Those diagrams are highly simplified. The lines they show are in about the right places, but there are no blocks or other rigging fittings. I can easily understand why, if you've got even a little experience with rigging ship models, you'd want to go at least a bit beyond what they offer.
The plans Powder Monkey found look pretty reasonable to me. They're awfully small, though, and try to cram a great deal of information into a couple of diagrams.

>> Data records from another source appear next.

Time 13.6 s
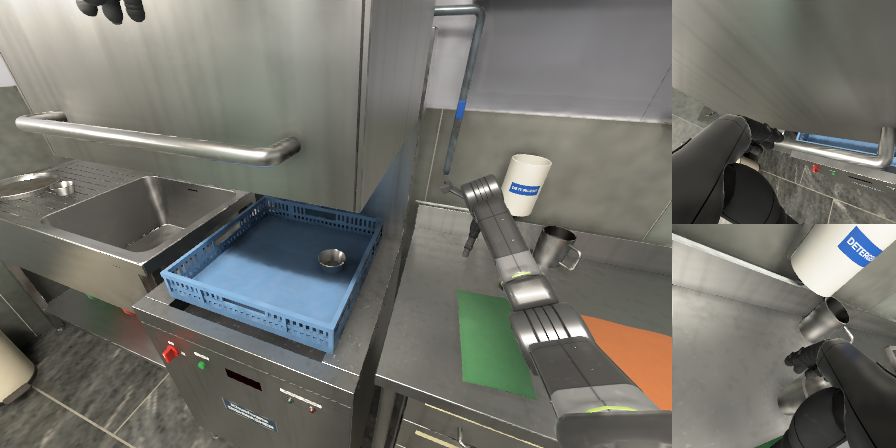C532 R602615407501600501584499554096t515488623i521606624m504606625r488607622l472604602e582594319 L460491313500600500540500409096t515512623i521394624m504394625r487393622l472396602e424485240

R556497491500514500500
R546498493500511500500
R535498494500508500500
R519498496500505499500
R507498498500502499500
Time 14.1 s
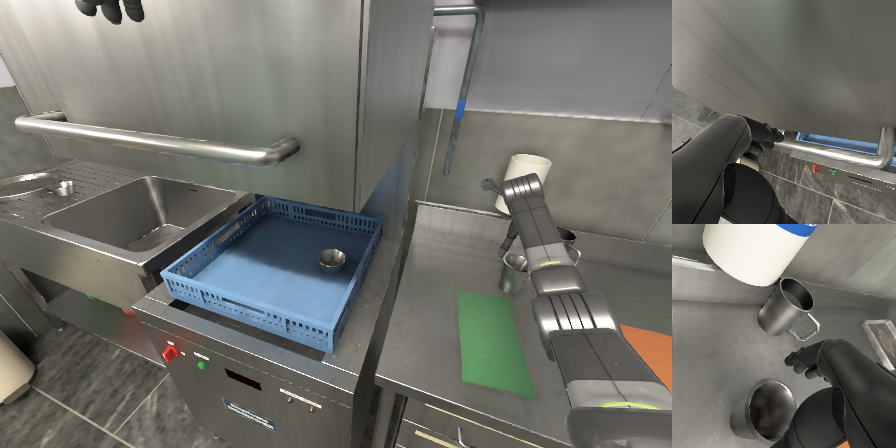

I haven't seen either of the two Revell kits in years. The larger of the two, oddly enough, was a "quick-build" version with grossly simplified rigging; the smaller was considerably more complicated. The leads of the lines were shown reasonably accurately in the instructions, though the overall rigging plan was simplified quite a bit to accommodate such things as plastic-coated-thread "shrouds and ratlines" and blocks recycled from the old Cutty Sark kit. On the basis of the photos, I think this Heller kit is a reboxing of the smaller Revell one - with most of the rigging fittings, such as the blocks, omitted. If I'm correct, it's one of the best plastic sailing ship kits ever produced.

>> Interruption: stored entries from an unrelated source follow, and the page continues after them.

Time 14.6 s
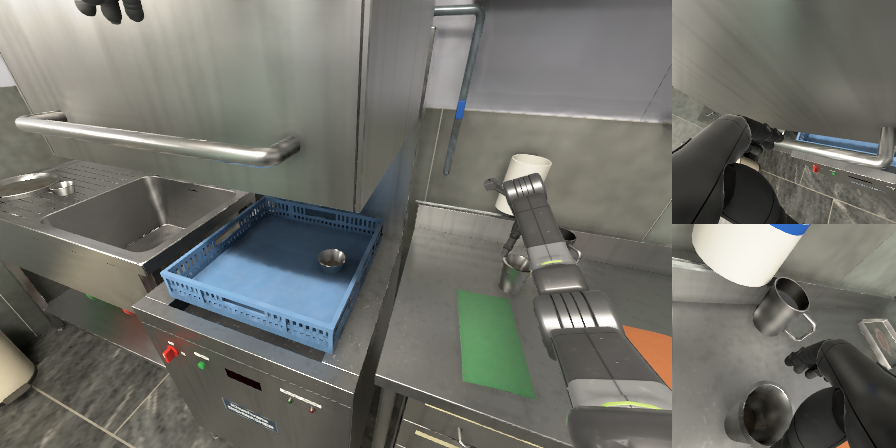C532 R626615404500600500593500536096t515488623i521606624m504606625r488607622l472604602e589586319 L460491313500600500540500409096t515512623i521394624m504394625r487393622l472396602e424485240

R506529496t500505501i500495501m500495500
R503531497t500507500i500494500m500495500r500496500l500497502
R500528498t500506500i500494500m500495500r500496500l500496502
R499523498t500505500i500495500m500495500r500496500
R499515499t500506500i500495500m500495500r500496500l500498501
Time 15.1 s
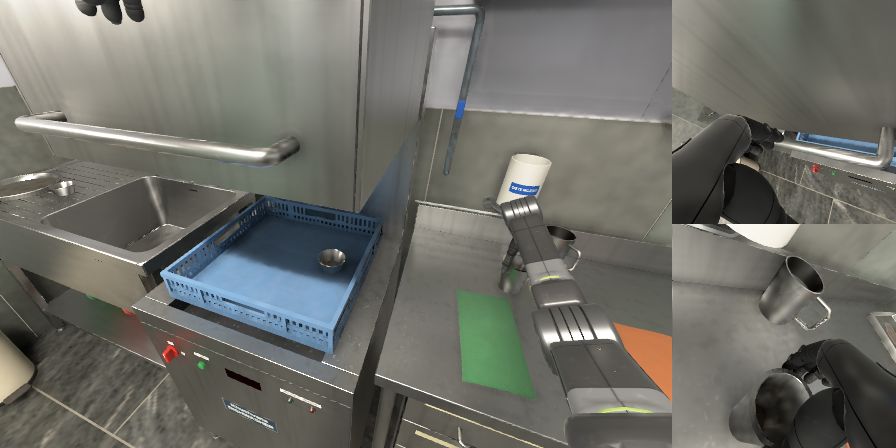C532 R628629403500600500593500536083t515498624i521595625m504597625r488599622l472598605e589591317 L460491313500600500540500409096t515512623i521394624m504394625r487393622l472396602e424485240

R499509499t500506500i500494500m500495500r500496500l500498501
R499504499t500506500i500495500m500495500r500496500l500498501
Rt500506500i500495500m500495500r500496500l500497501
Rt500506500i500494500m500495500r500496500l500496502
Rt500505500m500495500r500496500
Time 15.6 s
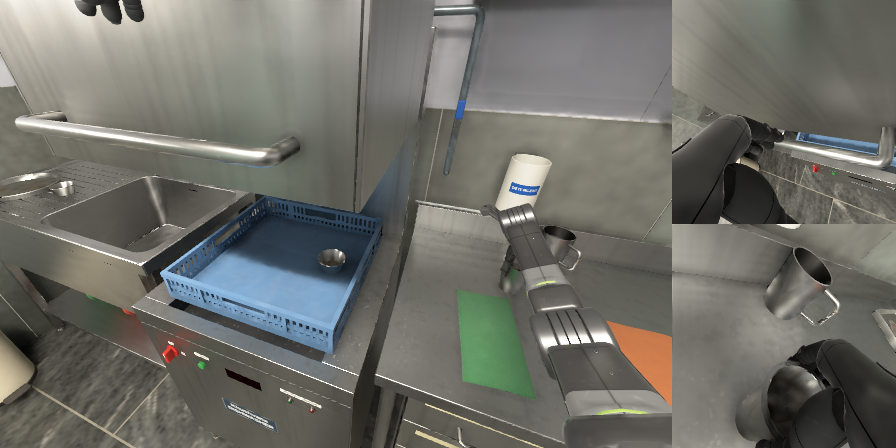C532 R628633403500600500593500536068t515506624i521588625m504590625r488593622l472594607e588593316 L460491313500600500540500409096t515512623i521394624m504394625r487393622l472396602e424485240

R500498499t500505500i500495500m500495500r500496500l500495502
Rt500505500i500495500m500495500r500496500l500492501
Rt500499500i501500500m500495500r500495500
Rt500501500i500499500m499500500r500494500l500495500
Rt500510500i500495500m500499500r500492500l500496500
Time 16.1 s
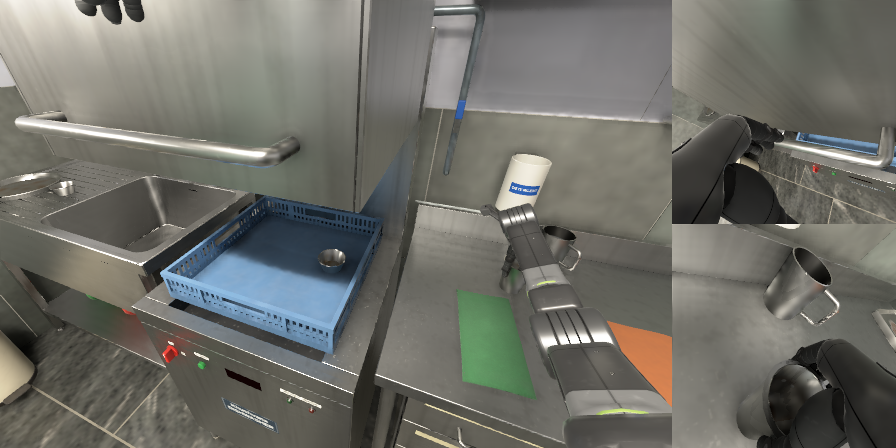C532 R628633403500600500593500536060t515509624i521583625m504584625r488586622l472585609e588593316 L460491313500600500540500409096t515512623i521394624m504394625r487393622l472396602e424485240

I can recommend three excellent published sources:
1. The Mayflower and Other Colonial Vessels, by William A. Baker. Mr. Baker, a longtime professor of naval architecture at the Massachusetts Institute of Technology, was the designer of the replica ship Mayflower II, which crossed the Atlantic in (I think) 1956 and is still moored at Plymouth as a museum ship. The book includes a set of plans for the Mayflower II, including the rigging. The two Revell kits are in fact excellent, accurate scale models of the Mayflower II.

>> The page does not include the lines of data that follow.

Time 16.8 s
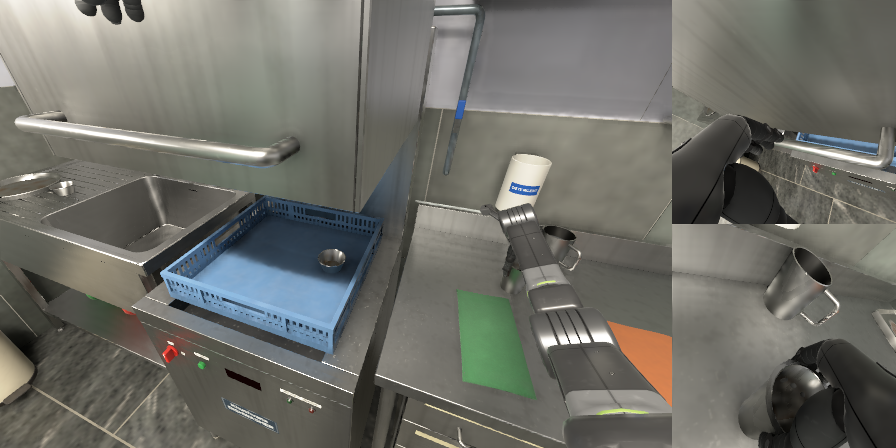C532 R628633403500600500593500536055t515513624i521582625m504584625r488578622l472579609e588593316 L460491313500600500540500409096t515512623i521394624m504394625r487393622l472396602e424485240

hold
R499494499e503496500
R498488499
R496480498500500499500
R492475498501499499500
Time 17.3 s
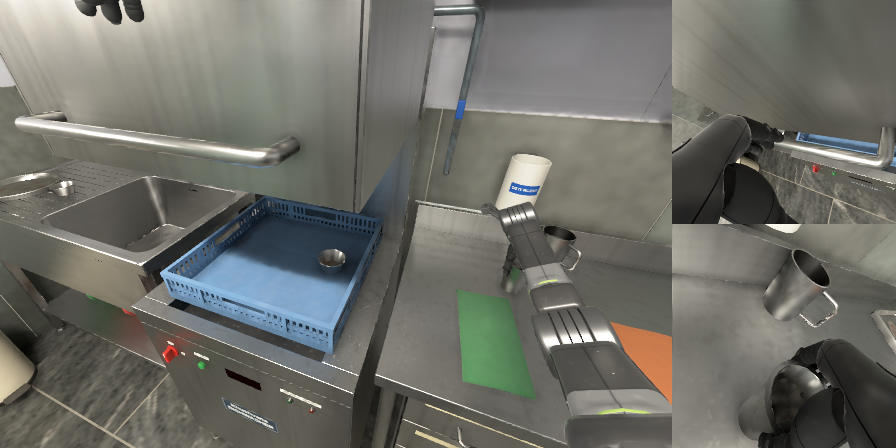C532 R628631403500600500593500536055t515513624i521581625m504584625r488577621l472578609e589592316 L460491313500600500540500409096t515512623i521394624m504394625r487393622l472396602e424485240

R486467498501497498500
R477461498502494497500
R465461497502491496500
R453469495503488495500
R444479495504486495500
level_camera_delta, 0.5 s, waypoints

2. The Rigging of Ships in the Days of the Spritsail Topmast, 1600-1720, by R.C. Anderson. This is the standard reference on the general subject of seventeenth-century rigging. From the modeler's standpoint, its great virtue is that it's easily obtainable; Model Expo sells a cheap paperback edition for about $12.00, and even cheaper used copies can be found on the web. Everything you need to rig a model of the Mayflower is in that book somewhere, though it also contains a lot of material that's only relevant to larger ships. A very similar book, also by Dr. Anderson, is called simply Seventeenth-Century Rigging. It's a slightly revised version that deletes the references to non-English practice; for a Mayflower project it would be fine.
3. The Ship Susan Constant, by Brian Lavery. This is a volume in the well-known Anatomy of the Ship series, from the Conway Maritime Press. The Susan Constant, of course, was the largest of the three ships that brought the first English settlers to Jamestown in 1607. Given the extreme paucity of information about such ships, the information about the rigging in Mr. Lavery's book can be taken as just as valid for the Mayflower. Of the three books, I think this one might be the easiest to use for model-building purposes. There are lots of rigging diagrams, and the lead of each line is described verbally - and it wouldn't require wading through a great deal of not-directly-relevant information, as either of the two Anderson books would.
Hope that helps a little. Good luck.